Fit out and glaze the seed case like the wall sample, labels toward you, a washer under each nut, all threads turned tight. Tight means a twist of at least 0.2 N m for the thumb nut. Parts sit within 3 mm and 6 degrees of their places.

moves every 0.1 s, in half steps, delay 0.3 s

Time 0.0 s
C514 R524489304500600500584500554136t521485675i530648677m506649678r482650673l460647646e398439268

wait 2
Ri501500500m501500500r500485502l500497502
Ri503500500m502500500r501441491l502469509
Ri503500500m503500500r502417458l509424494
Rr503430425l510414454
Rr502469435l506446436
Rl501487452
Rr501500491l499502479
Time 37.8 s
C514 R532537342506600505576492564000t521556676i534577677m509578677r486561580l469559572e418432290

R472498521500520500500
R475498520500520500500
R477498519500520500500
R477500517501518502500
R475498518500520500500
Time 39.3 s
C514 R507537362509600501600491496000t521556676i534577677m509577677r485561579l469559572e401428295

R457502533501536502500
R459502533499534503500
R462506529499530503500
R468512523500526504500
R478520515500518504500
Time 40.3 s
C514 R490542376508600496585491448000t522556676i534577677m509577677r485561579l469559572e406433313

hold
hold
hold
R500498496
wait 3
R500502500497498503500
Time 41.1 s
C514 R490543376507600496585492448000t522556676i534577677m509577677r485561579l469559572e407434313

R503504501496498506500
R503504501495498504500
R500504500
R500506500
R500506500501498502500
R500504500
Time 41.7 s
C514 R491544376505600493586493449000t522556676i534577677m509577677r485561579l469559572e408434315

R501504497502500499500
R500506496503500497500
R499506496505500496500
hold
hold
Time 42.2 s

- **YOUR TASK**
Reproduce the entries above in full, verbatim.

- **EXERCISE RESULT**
Fit out and glaze the seed case like the wall sample, labels toward you, a washer under each nut, all threads turned tight. Tight means a twist of at least 0.2 N m for the thumb nut. Parts sit within 3 mm and 6 degrees of their places.

moves every 0.1 s, in half steps, delay 0.3 s

Time 0.0 s
C514 R524489304500600500584500554136t521485675i530648677m506649678r482650673l460647646e398439268

wait 2
Ri501500500m501500500r500485502l500497502
Ri503500500m502500500r501441491l502469509
Ri503500500m503500500r502417458l509424494
Rr503430425l510414454
Rr502469435l506446436
Rl501487452
Rr501500491l499502479
Time 37.8 s
C514 R532537342506600505576492564000t521556676i534577677m509578677r486561580l469559572e418432290

R472498521500520500500
R475498520500520500500
R477498519500520500500
R477500517501518502500
R475498518500520500500
Time 39.3 s
C514 R507537362509600501600491496000t521556676i534577677m509577677r485561579l469559572e401428295

R457502533501536502500
R459502533499534503500
R462506529499530503500
R468512523500526504500
R478520515500518504500
Time 40.3 s
C514 R490542376508600496585491448000t522556676i534577677m509577677r485561579l469559572e406433313

hold
hold
hold
R500498496
wait 3
R500502500497498503500
Time 41.1 s
C514 R490543376507600496585492448000t522556676i534577677m509577677r485561579l469559572e407434313

R503504501496498506500
R503504501495498504500
R500504500
R500506500
R500506500501498502500
R500504500
Time 41.7 s
C514 R491544376505600493586493449000t522556676i534577677m509577677r485561579l469559572e408434315

R501504497502500499500
R500506496503500497500
R499506496505500496500
hold
hold
Time 42.2 s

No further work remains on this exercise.